Audio Analysis V6 Classifier

The Cyanite API exposes a variety of classifiers for your music.

BPM

The BPM classifier provides you the BPM of the track.

Key

The Key classifier provides you with the predicted key.

Mood

The mood multi-label classifier provides the following labels:

aggressive, calm, chilled, dark, energetic, epic, happy, romantic, sad, scary, sexy, ethereal, uplifting

Each label has a score ranging from 0-1, where 0 (0%) indicates that the track is unlikely to represent a given mood and 1 (100%) indicates a high probability that the track represents a given mood.

Since the mood of a track might not always be properly described by a single tag, the mood classifier is able to predict multiple moods for a given song instead of only one. A track could be classified with dark (Score: 0.9), while also being classified with aggressive (Score: 0.8).

The mood can be retrieved both averaged over the whole track and segment-wise over time with 15s temporal resolution. In addition to the score, the API also exposes a list that includes the most likely moods, or the term ambiguous in case of none of the audio not reflecting any of our mood tags properly.

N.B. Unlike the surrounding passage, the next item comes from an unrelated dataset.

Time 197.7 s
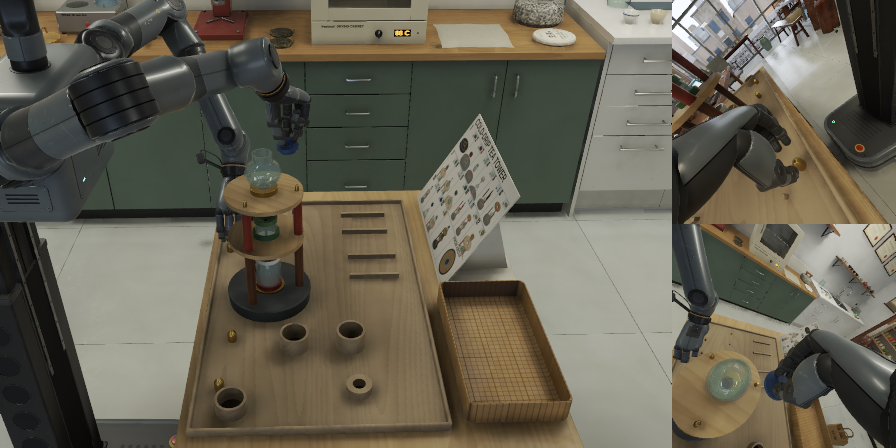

In addition you can access advanced mood which is more detailed taxonomy.

Genre

The genre multi-label classifier provides the following labels:

ambient, blues, classical, electronicDance, folkCountry, funkSoul, jazz, latin, metal, pop,rapHipHop, reggae, rnb, rock, singerSongwriter

Each label has a score ranging from 0-1 where 0 (0%) indicates that the track is unlikely to represent a given genre and 1 (100%) indicates a high probability that track represents a given genre.

Since music could break genre borders the genre classifier can predict multiple genres for a given song instead of only predicting one genre. A track could be classified with rapHipHop (Score: 0.9) but also reggae (Score: 0.8).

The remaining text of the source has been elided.